The provincial borders came to be defined by Hadrian’s Wall in the north, created in the early 2nd century AD, and then quite fleetingly by the Antonine Wall in the Scottish midlands.

Boudicca had attempted to destroy the Roman power in the land with her rebellion of 60 – 61AD, but it ultimately failed, although it was a clear sign that Britons were not so easily assimilated into the empire, nor keen on the notion of being ruled by a distant dictator.

A crumbling empire in the west

By the late 4th century, however, several legions had already been withdrawn, leaving the province more open to attack from the Picts to the north and by Germanic raiders, the Anglo Saxons, along the eastern and southern seaboard.

By 410 AD the situation had got so serious that British leaders requested help from the then Roman emperor Honorius. However, due to his ongoing struggles nearer home in Italy and the western empire in general, trying to repulse invasions by other Germanic tribes, he sent his ‘Rescript of Honorius’ back to the Britons, basically telling them that they had to look after themselves, because he was in no position to do so.
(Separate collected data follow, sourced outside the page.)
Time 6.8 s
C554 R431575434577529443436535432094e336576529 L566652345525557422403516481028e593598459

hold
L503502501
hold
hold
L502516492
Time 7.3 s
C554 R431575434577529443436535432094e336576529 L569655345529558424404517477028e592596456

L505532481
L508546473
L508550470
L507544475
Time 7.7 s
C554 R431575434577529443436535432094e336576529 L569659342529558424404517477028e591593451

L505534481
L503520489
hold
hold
Although subsequent Roman leaders probably wanted to re-establish proper links to this far flung province, they never did because the empire in the west was slowly falling apart, finally ending in 476 AD.
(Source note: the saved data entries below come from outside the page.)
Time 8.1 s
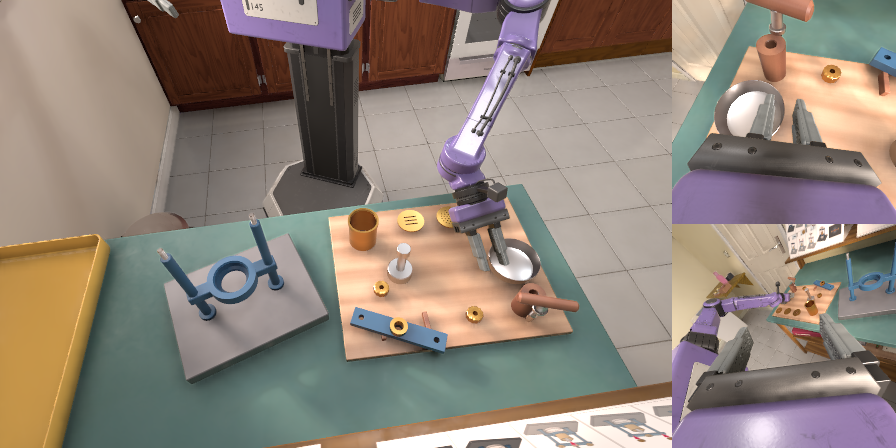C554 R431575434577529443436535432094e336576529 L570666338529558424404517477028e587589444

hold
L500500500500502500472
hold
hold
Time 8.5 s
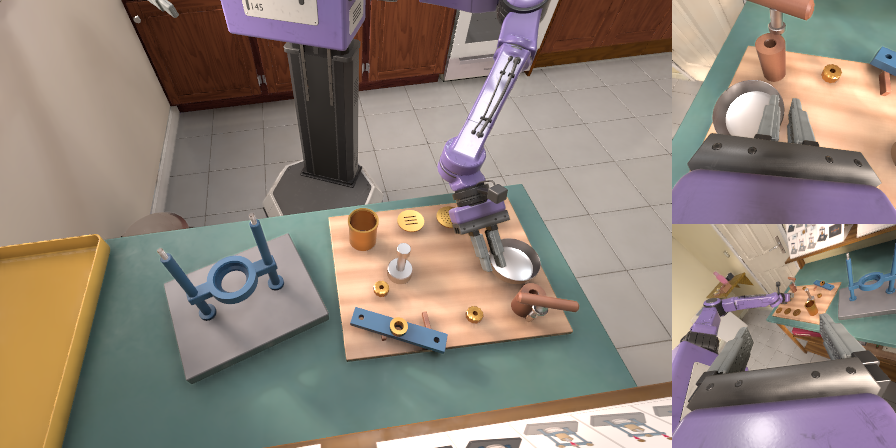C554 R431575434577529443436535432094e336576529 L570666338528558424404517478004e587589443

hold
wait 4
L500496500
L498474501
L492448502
So Britain, or at least most of it, had been under Roman rule for over 350 years, a significant time. Now it was cast adrift and largely at the mercy of invasions from the east and north.

The beginnings of England

The Romano British warlords, ‘King’ Arthur quite likely being one of them, did their best to defend the country. However, gradually, as more Angles, Saxons and Jutes (and others) who had been living to the north of the empire, settled over the next two centuries, the foundations of the country we now call England began to take hold, in the form of petty kingdoms ruled by Germanic warlord aristocrats.
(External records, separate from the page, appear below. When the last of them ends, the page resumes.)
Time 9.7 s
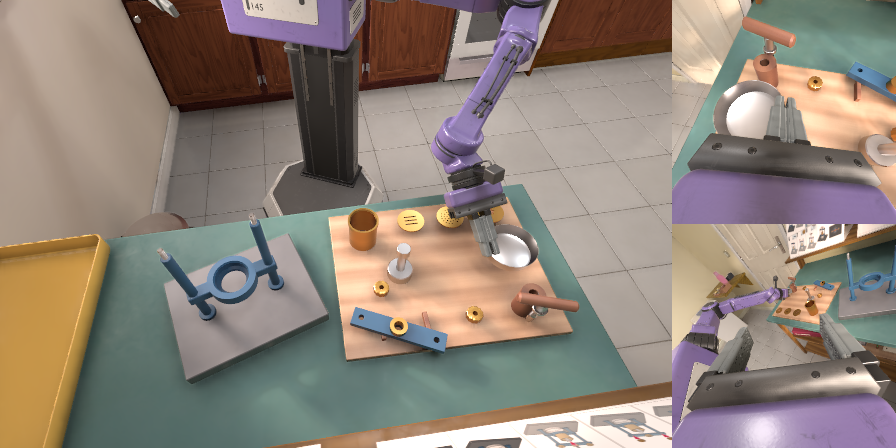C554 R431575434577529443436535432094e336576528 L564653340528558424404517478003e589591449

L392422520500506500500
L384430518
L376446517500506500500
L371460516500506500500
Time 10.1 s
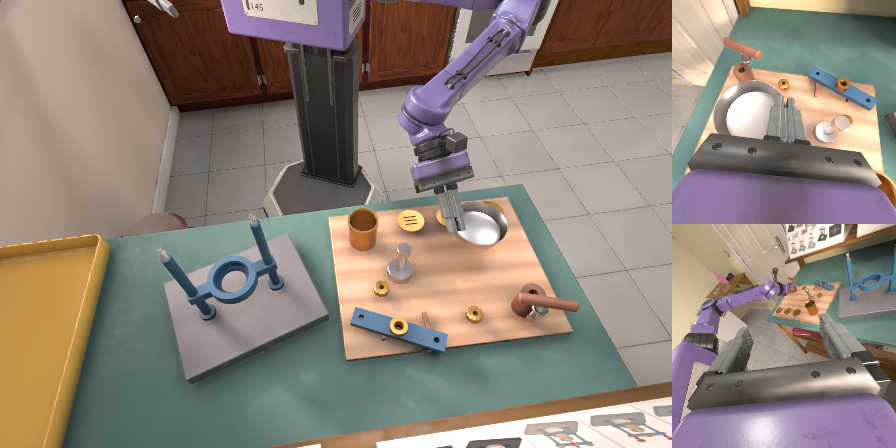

Of course, we can’t compare this history too much to what is happening now. For one thing, the Romans left Britain, whereas today’s Brexit is the other way round, Britain leaving the EU, allegedly. And then there’s the duration factor too. For example, the United Kingdom has only been in the Common Market/European Economic Union/European Union since January 1 1973 – not 350 years.

Britain may leave the EU but Romans abandoned Britain

And of course, the Roman takeover was largely hostile, whereas Britain’s deferring of powers to the EU has been granted peaceably, albeit foolishly according to a growing number of British patriots.

Nevertheless, it is an interesting comparison and another example of the island of Great Britain being a part of Europe but always likely to be either less well thought of by central Europeans, abandoned, forgotten, or even seeking to go its own way, looking beyond with an independent spirit.

One can imagine the uneasy feeling of the people of Britain 1600 years ago, knowing that the protection they had known for so long had been withdrawn.

Do those who want to remain in the EU today feel the same? And do Brexiteers, like some of the populace back at the end of Roman Britain, feel more of a sense of opportunity, the chance to create something freer?